In the past, you had to either unlock your iPhone once and allow access to everything (well, everything that didn’t require a separate password) or put your finger on the Touch ID sensor whenever an app wanted you to authenticate. Face ID is different.

With Face ID, since you’re usually looking at your phone when an authentication event occurs, the iPhone X can scan your face as soon as you initiate the task that needs authentication, so it doesn’t need to ask you to do anything additional. And the iPhone X does this constantly. Here are examples I’ve discovered so far:

  • Notifications, by default, don’t show details on the Lock screen until you look at the iPhone X. This is my favorite new feature since it improves security with little usability impact. (However, if you prefer being able to read notifications when your iPhone is sitting on the table in front of you, change Settings > Notifications > Show Previews to Always or Never.)
  • I always disable Control Center on the Lock screen for security reasons, but now just looking at my iPhone X unlocks it so I can use Control Center. You can disable lots of other features on the Lock screen now too — look under Allow Access When Locked in Settings > Face ID & Passcode.
  • Safari now optionally uses Face ID before filling in passwords on Web sites.
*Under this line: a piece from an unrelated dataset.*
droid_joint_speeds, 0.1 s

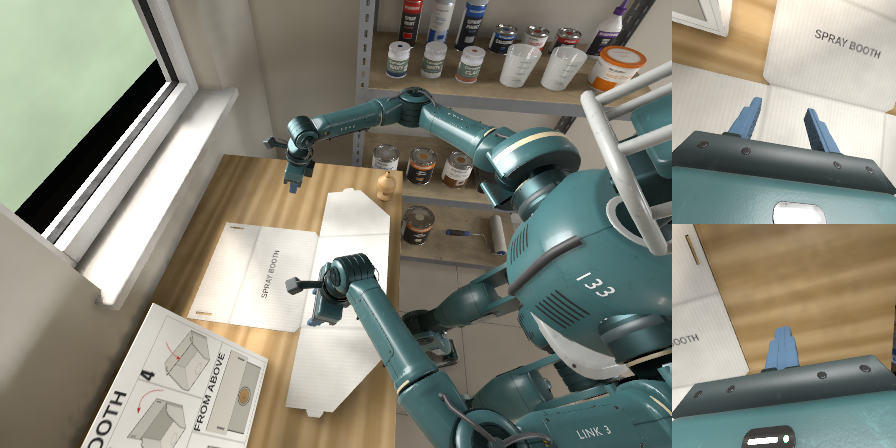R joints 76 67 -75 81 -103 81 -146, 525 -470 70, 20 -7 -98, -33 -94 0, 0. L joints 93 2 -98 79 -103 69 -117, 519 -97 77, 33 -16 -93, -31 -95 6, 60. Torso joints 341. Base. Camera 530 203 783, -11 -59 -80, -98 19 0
Previously, even with Touch ID, they filled automatically if the iPhone was unlocked. That’s enabled by default in Settings > Face ID & Passcode. Many third-party apps, such as 1Password, can also use Face ID for authentication.
  • Apple Pay and the App Store now authenticate with Face ID without prompting you for separate authentication actions.
  • Apps can authenticate as you open them. This is where I believe Face ID is a bit slower than Touch ID, but it still feels faster because I don’t need to touch the Home button.

In short, Face ID allows your iPhone X to authenticate you under nearly every circumstance you need without requiring any action other than looking at the screen, which you’ll do anyway.

We’re just scratching the surface of what this first generation of Face ID makes possible. Imagine the use cases as Face ID gains features like multiple user support and as Apple starts embedding it in other devices. As an example, one of the most significant problems in healthcare security is the need for users to authenticate quickly to shared workstations in clinical environments. I could see a future version of Face ID embedded in an iMac solving that problem, changing an entire industry, and selling a lot of iMacs!

I’ve previously said that Touch ID lets you use a strong password with the convenience of no password at all. Face ID exceeds that mark, and its introduction of continuous authentication may be the ultimate expression of effortless security.

[A previous version of this article aimed at security professionals appeared on my blog at Securosis.]